The foundation will go on, but his vision of inclusiveness will not have his
hand in it anylonger.  Maybe Serra and Andre will grow into a position where
they try to do something similar, but they remain static in this respect to me.


Msg#:16690 *FINE ART*
05-25-94 18:02:00
From: SABINE B. VOGEL
  To: DAVID PLATZKER (Rcvd)
Subj: REPLY TO MSG# 16361 (RE: JUDD)

actually I never really thought about the question of Judds importance
here + there. it just plopped up when he died and almost nothing was
written in magazines. then we started to compare it with Beuys death,
Warhol, Rothko, Picasso, Miro, Dali, etc. - and continued with a macabre
(is this an english word?) game, comparing it with living artists, how
much publicity their death would effect.

DP>has in the US.  Maybe I'm myopic and only think he's on par if not
DP>beyond Andre and Serra here.

maybe because of his work is much closer to design - to the furniture-
stuff from Philip Starck etc. - then A's + S's work. but I don't know.
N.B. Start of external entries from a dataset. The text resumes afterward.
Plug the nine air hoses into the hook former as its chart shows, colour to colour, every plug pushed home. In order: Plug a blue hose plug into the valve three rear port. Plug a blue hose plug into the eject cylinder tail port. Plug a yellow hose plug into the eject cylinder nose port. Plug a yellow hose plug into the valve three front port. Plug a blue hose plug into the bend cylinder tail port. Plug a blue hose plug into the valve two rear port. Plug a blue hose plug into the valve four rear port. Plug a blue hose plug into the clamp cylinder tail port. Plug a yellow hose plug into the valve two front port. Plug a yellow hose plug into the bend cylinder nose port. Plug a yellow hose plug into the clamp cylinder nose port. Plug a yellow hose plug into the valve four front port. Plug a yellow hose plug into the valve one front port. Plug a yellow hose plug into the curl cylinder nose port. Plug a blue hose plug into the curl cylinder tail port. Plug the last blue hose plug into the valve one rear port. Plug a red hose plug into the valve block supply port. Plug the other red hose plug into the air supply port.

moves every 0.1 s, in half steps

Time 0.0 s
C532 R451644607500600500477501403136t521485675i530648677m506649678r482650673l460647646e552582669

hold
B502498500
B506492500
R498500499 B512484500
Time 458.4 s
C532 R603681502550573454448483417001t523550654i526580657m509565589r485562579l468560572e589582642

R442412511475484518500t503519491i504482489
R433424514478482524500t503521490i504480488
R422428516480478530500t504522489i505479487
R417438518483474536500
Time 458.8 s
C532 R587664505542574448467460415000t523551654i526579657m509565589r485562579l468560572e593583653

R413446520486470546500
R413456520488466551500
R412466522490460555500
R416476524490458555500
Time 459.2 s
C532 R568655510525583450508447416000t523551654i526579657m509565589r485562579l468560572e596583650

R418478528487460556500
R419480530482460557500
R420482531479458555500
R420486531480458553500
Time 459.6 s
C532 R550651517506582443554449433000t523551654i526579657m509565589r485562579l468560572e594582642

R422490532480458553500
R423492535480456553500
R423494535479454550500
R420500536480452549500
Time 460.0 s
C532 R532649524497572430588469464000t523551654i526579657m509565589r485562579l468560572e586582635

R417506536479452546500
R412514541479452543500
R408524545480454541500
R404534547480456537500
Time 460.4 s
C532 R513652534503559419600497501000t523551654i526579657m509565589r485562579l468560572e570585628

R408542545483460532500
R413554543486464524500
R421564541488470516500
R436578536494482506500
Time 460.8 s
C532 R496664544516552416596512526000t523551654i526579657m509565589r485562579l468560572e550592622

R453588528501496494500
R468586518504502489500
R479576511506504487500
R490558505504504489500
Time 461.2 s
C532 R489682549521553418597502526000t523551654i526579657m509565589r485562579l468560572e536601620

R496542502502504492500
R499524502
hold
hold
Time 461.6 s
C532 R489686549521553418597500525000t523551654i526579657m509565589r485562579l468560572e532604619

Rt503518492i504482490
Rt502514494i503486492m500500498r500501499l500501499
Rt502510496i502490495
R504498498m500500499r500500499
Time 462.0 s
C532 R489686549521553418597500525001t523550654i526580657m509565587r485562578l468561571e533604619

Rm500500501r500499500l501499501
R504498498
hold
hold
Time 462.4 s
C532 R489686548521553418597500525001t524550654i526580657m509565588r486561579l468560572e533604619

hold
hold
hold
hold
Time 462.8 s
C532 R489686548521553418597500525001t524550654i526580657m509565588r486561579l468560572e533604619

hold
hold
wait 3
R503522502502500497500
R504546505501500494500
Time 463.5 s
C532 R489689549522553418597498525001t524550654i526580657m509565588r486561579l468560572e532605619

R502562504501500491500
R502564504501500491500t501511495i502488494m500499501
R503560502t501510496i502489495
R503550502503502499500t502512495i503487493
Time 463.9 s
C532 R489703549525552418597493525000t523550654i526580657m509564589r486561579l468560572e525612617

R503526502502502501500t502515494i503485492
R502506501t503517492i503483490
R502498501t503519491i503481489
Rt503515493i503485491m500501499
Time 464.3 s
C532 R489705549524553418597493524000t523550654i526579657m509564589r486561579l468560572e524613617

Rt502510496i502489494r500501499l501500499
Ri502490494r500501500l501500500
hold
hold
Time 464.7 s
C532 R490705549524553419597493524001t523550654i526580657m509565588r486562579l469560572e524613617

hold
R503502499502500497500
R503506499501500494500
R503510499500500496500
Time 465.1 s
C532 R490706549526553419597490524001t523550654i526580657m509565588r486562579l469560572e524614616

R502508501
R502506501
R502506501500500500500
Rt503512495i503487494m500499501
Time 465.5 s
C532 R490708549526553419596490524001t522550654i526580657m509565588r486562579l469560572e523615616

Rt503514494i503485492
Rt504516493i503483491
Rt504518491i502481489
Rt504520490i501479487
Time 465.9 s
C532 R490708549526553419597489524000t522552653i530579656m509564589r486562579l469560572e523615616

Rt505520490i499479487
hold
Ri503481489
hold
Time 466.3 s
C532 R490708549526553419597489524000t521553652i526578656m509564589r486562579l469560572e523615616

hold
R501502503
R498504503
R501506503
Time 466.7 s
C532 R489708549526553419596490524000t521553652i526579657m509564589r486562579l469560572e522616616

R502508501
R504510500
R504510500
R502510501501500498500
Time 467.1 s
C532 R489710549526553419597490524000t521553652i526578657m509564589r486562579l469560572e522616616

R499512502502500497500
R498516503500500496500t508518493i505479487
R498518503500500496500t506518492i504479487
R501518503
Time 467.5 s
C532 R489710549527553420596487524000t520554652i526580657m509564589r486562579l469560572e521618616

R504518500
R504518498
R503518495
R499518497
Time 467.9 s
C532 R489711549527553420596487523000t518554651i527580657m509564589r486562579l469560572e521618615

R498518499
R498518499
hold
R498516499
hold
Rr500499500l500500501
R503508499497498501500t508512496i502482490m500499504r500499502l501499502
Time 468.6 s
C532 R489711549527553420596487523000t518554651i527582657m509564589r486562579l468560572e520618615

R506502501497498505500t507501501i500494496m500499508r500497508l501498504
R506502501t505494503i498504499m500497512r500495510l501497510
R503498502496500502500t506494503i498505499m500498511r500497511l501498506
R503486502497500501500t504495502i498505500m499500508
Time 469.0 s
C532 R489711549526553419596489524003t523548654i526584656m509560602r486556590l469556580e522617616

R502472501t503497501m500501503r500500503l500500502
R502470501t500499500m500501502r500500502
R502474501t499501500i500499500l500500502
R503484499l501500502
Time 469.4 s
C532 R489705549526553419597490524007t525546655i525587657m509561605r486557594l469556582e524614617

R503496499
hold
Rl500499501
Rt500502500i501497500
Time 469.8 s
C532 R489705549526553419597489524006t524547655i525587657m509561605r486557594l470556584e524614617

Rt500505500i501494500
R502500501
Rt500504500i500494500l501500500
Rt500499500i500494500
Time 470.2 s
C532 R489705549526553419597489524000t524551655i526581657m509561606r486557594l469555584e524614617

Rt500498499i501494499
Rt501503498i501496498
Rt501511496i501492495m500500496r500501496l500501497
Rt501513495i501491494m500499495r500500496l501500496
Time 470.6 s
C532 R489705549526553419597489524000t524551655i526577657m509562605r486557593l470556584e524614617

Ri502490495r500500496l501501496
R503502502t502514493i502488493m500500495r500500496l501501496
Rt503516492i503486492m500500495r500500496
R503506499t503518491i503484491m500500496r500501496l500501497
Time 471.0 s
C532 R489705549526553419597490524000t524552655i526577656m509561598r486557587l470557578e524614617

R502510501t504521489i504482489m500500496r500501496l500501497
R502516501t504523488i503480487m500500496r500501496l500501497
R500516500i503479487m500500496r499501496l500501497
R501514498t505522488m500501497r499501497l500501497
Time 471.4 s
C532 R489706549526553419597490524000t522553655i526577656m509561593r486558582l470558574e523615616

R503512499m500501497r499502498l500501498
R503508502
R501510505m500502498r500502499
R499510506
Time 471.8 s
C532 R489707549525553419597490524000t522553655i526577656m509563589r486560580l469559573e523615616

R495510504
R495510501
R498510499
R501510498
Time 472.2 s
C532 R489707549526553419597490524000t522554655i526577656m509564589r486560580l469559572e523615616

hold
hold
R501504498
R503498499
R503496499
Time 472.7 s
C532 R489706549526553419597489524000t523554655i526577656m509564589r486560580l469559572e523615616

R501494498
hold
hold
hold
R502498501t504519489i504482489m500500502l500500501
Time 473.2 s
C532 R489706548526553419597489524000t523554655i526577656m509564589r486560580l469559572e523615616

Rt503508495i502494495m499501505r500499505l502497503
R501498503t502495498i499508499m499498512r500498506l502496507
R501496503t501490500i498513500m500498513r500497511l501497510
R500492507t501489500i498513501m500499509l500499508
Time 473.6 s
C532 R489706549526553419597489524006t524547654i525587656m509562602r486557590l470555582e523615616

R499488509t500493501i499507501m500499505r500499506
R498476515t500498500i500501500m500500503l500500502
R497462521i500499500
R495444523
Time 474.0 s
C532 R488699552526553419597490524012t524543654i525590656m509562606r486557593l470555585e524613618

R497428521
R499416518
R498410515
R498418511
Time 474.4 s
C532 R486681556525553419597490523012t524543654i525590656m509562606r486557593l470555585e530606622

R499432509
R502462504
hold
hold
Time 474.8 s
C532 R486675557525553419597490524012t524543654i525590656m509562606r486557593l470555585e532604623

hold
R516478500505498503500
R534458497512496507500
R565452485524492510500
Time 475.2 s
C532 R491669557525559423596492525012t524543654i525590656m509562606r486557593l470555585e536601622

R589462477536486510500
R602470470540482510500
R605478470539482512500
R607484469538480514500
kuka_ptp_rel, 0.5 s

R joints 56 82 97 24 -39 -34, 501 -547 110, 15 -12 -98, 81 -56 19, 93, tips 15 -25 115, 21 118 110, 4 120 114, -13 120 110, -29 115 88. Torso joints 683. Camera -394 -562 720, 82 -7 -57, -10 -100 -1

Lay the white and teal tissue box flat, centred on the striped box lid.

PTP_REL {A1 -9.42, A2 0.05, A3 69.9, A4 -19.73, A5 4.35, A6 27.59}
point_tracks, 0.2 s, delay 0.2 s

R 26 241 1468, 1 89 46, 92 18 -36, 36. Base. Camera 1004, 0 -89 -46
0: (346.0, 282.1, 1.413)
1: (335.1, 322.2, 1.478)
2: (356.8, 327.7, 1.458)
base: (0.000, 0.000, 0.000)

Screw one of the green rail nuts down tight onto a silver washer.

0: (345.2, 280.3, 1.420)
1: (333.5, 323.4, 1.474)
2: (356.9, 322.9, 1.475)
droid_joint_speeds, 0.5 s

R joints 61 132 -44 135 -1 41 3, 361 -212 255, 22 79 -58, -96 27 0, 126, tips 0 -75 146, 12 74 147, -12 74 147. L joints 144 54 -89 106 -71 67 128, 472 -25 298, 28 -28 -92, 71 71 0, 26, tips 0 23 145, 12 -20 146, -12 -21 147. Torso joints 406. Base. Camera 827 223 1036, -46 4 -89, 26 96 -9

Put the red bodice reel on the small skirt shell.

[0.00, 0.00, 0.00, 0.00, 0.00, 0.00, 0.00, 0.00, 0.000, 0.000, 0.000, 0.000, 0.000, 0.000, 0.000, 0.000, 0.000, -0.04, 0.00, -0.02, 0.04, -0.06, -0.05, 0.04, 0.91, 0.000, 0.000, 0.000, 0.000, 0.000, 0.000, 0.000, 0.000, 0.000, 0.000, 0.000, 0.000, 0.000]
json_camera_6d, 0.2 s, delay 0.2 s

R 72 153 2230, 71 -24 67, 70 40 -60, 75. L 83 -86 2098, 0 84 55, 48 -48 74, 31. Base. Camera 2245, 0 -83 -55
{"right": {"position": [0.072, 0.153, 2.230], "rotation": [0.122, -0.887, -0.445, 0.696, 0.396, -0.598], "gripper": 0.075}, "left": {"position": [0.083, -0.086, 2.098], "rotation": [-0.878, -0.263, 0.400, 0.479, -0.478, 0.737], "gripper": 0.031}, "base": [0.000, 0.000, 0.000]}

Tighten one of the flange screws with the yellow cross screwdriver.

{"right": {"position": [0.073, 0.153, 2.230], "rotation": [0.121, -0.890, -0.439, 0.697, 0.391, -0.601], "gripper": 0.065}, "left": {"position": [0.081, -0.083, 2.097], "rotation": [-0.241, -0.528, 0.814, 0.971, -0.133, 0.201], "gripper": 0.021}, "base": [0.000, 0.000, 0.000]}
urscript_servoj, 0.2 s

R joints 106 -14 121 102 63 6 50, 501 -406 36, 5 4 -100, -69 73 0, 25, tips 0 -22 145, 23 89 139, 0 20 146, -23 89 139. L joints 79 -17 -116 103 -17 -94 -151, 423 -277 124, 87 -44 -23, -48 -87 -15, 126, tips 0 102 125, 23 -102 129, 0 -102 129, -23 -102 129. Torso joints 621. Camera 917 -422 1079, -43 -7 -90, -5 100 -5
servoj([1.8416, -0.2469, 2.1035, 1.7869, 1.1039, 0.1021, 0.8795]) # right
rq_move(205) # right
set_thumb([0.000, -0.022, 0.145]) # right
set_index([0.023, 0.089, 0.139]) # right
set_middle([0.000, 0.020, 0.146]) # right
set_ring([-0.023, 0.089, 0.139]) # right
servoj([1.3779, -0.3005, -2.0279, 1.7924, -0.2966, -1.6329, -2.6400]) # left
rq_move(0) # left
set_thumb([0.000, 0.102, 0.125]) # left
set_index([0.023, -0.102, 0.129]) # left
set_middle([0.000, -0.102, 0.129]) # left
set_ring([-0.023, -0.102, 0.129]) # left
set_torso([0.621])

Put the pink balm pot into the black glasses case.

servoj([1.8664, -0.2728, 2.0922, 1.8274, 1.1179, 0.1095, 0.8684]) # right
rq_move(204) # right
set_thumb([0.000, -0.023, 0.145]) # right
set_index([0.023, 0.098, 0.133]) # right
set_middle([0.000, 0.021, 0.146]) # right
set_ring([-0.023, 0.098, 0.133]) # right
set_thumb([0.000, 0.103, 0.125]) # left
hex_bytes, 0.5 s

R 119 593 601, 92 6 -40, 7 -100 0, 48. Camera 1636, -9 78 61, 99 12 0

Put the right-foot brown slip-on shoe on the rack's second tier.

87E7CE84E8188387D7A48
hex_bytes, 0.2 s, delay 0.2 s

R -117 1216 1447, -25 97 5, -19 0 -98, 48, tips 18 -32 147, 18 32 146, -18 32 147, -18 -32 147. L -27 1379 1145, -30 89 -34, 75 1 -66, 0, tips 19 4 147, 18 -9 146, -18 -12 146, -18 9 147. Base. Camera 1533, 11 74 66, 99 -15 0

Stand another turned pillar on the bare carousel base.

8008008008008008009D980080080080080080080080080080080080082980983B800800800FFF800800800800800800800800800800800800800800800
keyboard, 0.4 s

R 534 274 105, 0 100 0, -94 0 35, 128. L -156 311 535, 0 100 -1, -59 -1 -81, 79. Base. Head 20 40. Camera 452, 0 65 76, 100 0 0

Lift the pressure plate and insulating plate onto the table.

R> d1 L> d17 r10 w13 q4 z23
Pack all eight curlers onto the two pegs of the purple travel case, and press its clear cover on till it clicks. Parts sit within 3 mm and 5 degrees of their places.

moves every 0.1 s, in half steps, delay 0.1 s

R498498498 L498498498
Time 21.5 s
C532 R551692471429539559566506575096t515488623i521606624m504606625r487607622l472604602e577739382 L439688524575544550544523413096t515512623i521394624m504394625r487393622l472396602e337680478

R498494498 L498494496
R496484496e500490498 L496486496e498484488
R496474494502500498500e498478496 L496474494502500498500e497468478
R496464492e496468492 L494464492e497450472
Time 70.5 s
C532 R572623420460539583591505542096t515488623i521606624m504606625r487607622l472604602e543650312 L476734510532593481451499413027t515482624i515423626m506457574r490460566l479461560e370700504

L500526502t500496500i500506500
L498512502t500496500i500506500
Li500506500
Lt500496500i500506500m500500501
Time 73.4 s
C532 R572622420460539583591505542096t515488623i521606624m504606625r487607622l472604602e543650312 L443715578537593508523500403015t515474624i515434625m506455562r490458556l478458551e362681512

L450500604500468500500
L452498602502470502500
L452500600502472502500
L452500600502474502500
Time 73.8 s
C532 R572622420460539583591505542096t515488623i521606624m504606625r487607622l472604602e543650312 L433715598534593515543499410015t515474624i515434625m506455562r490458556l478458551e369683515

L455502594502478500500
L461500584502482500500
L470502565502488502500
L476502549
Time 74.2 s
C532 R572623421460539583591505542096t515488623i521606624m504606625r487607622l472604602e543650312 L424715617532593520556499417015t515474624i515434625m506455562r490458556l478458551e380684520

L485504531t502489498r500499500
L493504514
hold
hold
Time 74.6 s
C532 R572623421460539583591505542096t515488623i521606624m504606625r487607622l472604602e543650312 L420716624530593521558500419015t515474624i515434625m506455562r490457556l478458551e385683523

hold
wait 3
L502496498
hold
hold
DP>students, but people are often impressed by _weight_, and that's

weight? hm. maybe more something like beeing in love with material, which
is pretty much the german sculpture-style.

 *********************

DP>"Gee, they should have stopped years ago" - almost as bad, they could

that's something I just thought of Rauschenbergs work. god, how bad! works
from '87 - '92. just nothing. sad. seems to be something which happens to
most of the pop-art-artists. same with Wesselmann, Lichtenstein, Jim Dine,
who all just recently showed their recent works in Germany. Now I just
wonder about Jasper John's works of the last 5 years...


Msg#:16710 *FINE ART*
05-26-94 10:20:17
From: DAVID PLATZKER
  To: SABINE B. VOGEL
Subj: REPLY TO MSG# 16690 (RE: JUDD)
Isn't it all about what makes a "modern master," what becomes of an artist as
they age?  For me Johns can still hit the mark a good deal of the time, in part
because he has such great hand skill and sense of color.  Rauschenburg never
had that, Dine never had that either.  Maybe in a few years we'll have a better
idea what going on at this moment.  Maybe there's something wonderful happening
under our noses, or maybe we really are seeing a creative lull.  Back to
thinking about Judd, I think to describe his work as design is true to a point,
however, I don't see him as being any more of a designer than Serra or Andre,
the only difference being the surface of Judd's works being as slick as they
are.


Msg#:16916 *FINE ART*
05-27-94 02:32:00
From: RAINER GANAHL
  To: SABINE B. VOGEL
Subj: REPLY TO MSG# 16690 (RE: JUDD)
david, I don't want to be dismissive of personal stories and anectodes... they
are great, but unfortunately, they only mean something to poeple like you who
participated... for the understanding and discussion of the work, they don't
mean anything. and this is what creates some frustration... I keepl reading
every night at least 5 postings about judd, and yet I don't learn anything.
let me refer to some interesting discussions aobut minimalism: hal foster's one
(The crux of minimalism) and rosslind krauss's one...(in october, a few issues
agao: the realationship of minimalism and the museum)  I think it would be very
interesting to talk about minimalism and this kind of work since there was a
totally differnt epistemological intelligence at work then we encounter it in
most of the works today... I really would enjoy and prefer these kind of
discussions to the culinarium I get served right now (and I am even a
vegetarian on a diet) ...  what was minimalism doing when it entered the game?
what did it push out? what was phenomenlogy doing in relationship to
minimalism? what was mini[malism's limit? what was it accused off? by what was
it replaced? what is there worth to be rescued?  what can we learn from the
history of reductive readings? how could it be possible and understandabe, that
robert morris started his career with very intersting minimalist work and
switched then to the most awfull representational relieves I have ever seen
what are the intersting artists of the time that took minimalism back into
architecture, and other applied fields... (why doesn't anybody talk aobut the
wonderfull show of gordon matta clark right now - was he just eating
cheeseburgers?)


Msg#:16302 *FINE ART*
05-22-94 23:59:00
From: SKIP SNOW
  To: RAINER GANAHL (Rcvd)
Subj: TEXT & DEATH
The notion of a text dying,   hmmmm.  Well I am not sure that any work of art
exists anywhere except in the mind of the person who views it.  What I mean by
that is that the text exists nowhere in some absolute fashion.  Its essence is
in its relations, and its relations are in its context.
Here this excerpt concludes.